EHR Data Valuable to Study of Cardiac Structure, Function

Researchers from Vanderbilt University have discovered that electrocardiograph data harvested from electronic health records can be efficiently extracted as a rapid and efficient method for the study of cardiac structure and function.


Researchers from Vanderbilt University have discovered that electrocardiograph data harvested from electronic health records can be efficiently extracted as a rapid and efficient method for the study of cardiac structure and function.

The study, published in the Journal of Clinical Bioinformatics, suggests that EHR-based cohorts have the potential to make major contributions toward the study of epidemiologic and genotype-phenotype associations for cardiac structure and function in diverse populations. Cardiac structure, such as wall thickness and left ventricular dilation, can predict cardiovascular disease events and heart failure.

The authors studied 6,076 echocardiography reports for 2,834 unique adult subjects. Vanderbilt University Medical Center's EHR-based ECG report archives go back to 1997 and are stored in the PDF format. Missing data were uncommon with over 90 percent of data points present.

Data irregularities were primarily related to inconsistent use of measurement units and transcriptional errors. The researchers’ filtering method required manual review of very few data points (fewer than 1 percent), and filtered echocardiographic parameters were similar to published data from epidemiologic populations of similar ethnicity. Moreover, the cohort was comparable in size, and in some cases larger than community-based cohorts of similar race/ethnicity.

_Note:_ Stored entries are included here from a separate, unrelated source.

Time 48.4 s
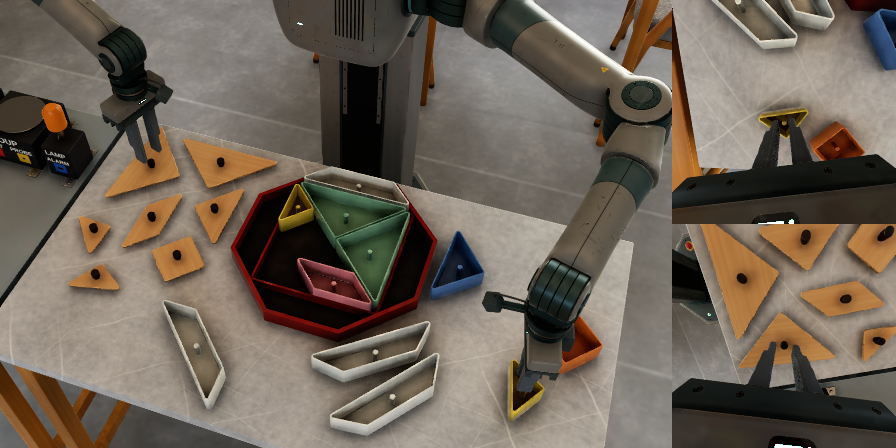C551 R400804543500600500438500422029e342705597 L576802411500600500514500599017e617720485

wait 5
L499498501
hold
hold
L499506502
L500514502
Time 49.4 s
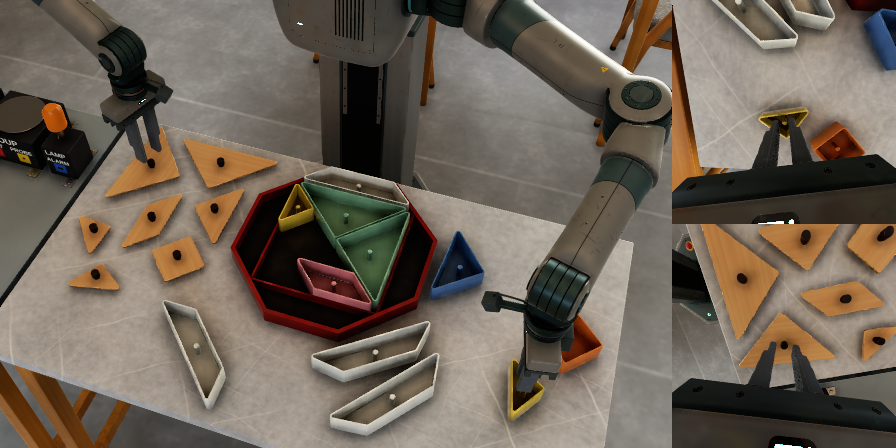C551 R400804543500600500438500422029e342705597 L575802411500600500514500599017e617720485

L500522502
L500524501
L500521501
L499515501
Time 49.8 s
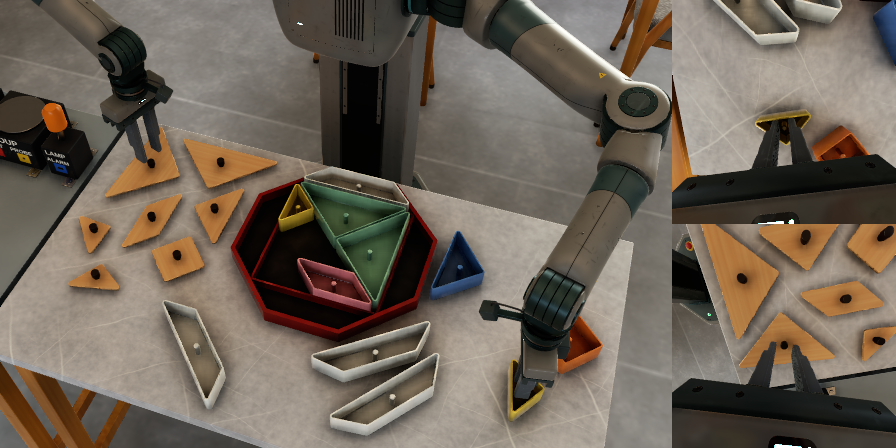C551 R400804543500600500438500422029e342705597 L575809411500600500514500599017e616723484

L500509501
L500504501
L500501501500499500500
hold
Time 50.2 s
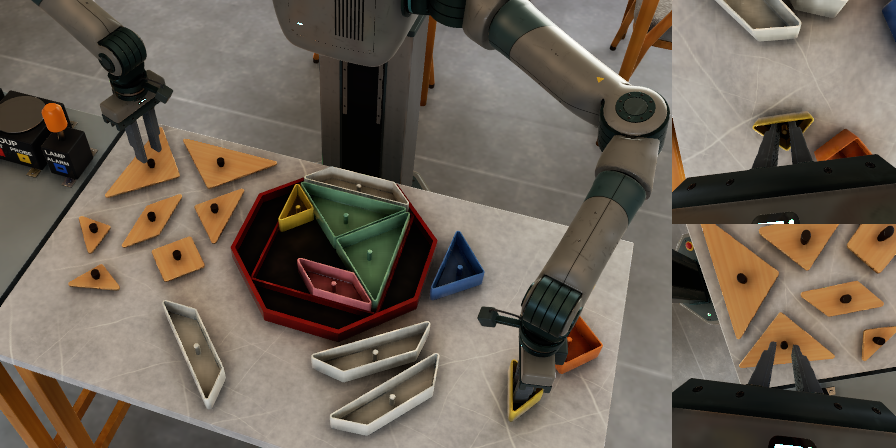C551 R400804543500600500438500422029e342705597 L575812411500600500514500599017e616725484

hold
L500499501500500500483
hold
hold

While the authors noted several limitations to their study, such as the exclusion of clinically relevant semi-structured and unstructured data, they also concluded the benefits of extracting the available data efficiently offered promising signals were sufficient to warrant further consideration.

Future directions include refinement of methods for extraction and filtering of semi-structured and unstructured echocardiographic date from EHRs and leveraging of the Vanderbilt echocardiography cohort for study of cardiac structure and function genotype-phenotype associations.